Deploy a TiDB Cluster across Multiple Kubernetes Clusters
To deploy a TiDB cluster across multiple Kubernetes clusters refers to deploying one TiDB cluster on multiple interconnected Kubernetes clusters. Each component of the cluster is distributed on multiple Kubernetes clusters to achieve disaster recovery among Kubernetes clusters. The interconnected network of Kubernetes clusters means that Pod IP can be accessed in any cluster and between clusters, and Pod FQDN records can be looked up by querying the DNS service in any cluster and between clusters.
Prerequisites
You need to configure the Kubernetes network and DNS so that the Kubernetes cluster meets the following conditions:
- The TiDB components on each Kubernetes cluster can access the Pod IP of all TiDB components in and between clusters.
- The TiDB components on each Kubernetes cluster can look up the Pod FQDN of all TiDB components in and between clusters.

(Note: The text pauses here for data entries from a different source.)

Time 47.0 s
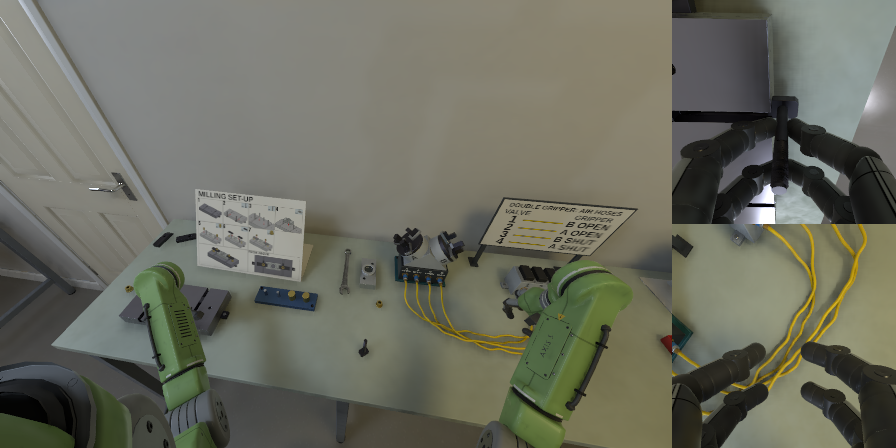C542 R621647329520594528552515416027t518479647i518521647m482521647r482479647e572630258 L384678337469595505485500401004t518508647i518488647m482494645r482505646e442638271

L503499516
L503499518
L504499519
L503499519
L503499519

To build multiple connected EKS or GKE clusters, refer to Build Multiple Interconnected AWS EKS Clusters or Build Multiple Interconnected GCP GKE Clusters.
Supported scenarios
Currently supported scenarios:
- Deploy a new TiDB cluster across multiple Kubernetes clusters.
- Deploy new TiDB clusters that enable this feature on other Kubernetes clusters and join the initial TiDB cluster.
Experimentally supported scenarios:
- Enable this feature for a cluster that already has data. If you need to perform this action in a production environment, it is recommended to complete this requirement through data migration.
Unsupported scenarios:
- You cannot interconnect two clusters that already have data. You might perform this action through data migration.
Deploy a cluster across multiple Kubernetes clusters
Before you deploy a TiDB cluster across multiple Kubernetes clusters, you need to first deploy the Kubernetes clusters required for this operation. The following deployment assumes that you have completed Kubernetes deployment.
The following takes the deployment of two clusters as an example. Cluster #1 is the initial cluster. Create it according to the configuration given below. After cluster #1 is running normally, create cluster #2 according to the configuration given below. After creating and deploying clusters, two clusters run normally.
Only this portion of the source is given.